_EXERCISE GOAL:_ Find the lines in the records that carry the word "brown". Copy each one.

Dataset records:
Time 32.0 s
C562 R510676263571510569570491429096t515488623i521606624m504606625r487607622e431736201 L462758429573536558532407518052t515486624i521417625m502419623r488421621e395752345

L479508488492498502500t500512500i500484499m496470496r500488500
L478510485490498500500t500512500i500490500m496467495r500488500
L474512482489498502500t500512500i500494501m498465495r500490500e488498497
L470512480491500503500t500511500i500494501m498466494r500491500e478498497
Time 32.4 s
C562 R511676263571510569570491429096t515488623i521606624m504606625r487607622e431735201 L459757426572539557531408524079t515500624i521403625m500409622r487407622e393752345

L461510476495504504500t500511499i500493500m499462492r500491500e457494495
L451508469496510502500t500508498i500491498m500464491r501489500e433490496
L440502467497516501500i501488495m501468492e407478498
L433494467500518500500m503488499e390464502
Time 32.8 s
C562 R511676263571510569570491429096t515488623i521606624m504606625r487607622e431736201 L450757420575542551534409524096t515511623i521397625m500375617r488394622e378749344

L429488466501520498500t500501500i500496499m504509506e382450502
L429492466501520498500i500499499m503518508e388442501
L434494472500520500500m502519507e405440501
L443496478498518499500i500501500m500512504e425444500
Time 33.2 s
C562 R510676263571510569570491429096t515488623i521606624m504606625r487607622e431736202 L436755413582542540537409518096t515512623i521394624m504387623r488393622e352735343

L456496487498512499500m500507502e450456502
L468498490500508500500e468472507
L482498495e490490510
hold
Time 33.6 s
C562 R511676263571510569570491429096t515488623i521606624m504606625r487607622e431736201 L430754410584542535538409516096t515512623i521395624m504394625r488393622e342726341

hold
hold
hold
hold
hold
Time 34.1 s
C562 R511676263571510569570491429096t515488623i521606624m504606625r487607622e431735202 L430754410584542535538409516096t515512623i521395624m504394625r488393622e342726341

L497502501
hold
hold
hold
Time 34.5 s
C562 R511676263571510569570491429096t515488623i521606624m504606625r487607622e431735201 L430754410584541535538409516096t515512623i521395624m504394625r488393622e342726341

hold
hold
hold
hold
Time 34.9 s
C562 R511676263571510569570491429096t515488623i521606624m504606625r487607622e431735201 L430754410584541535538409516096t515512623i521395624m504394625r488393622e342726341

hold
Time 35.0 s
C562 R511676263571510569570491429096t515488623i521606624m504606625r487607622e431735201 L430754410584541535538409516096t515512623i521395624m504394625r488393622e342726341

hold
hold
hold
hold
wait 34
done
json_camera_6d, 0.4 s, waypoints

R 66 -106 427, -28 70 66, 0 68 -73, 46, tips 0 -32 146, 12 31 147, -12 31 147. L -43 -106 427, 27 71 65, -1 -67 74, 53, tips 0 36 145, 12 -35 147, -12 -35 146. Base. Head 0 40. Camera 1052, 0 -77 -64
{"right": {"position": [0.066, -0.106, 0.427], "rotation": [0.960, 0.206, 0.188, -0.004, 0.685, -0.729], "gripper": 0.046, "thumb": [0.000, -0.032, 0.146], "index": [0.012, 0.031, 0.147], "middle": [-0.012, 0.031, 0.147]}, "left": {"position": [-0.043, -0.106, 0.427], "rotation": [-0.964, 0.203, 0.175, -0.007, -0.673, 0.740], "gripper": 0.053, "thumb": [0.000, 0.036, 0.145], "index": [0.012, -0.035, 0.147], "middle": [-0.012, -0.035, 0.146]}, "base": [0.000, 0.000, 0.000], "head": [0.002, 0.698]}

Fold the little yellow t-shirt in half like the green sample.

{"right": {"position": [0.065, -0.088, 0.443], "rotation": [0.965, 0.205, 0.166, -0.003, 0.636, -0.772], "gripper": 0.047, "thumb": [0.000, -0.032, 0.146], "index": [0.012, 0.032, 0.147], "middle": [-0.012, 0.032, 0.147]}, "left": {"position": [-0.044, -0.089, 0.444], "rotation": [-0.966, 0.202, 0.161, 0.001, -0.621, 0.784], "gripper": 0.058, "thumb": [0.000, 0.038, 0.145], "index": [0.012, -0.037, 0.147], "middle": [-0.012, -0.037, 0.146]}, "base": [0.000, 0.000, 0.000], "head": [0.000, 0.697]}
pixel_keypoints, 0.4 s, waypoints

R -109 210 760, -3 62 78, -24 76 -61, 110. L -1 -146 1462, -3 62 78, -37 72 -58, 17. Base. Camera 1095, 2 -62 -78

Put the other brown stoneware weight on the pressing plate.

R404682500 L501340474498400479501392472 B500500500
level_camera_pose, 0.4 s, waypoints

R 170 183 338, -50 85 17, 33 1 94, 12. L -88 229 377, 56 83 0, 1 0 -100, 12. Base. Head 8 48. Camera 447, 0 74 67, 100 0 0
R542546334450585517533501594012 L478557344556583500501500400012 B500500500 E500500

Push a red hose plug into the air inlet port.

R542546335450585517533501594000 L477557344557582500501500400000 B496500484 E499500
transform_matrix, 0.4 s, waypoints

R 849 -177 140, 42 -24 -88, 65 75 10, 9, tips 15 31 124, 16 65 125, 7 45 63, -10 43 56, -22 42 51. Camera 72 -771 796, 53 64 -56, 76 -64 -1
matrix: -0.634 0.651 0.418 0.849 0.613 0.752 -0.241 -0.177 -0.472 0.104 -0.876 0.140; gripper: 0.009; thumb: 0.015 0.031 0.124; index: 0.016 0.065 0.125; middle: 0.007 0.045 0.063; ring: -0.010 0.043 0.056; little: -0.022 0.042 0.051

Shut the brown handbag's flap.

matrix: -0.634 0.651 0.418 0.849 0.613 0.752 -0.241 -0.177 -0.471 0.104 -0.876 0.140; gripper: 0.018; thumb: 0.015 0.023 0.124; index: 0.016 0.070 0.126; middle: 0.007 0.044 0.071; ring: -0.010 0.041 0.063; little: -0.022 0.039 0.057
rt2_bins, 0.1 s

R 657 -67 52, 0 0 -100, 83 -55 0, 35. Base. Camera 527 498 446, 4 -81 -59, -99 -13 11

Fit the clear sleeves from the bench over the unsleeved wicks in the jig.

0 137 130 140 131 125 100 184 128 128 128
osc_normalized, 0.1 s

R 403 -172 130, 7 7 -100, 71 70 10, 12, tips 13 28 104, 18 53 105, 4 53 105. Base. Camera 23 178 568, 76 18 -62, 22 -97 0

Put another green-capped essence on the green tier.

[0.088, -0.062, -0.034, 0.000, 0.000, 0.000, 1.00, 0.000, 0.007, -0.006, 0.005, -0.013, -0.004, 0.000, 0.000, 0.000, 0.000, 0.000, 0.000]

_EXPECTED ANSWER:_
Put the other brown stoneware weight on the pressing plate.
Shut the brown handbag's flap.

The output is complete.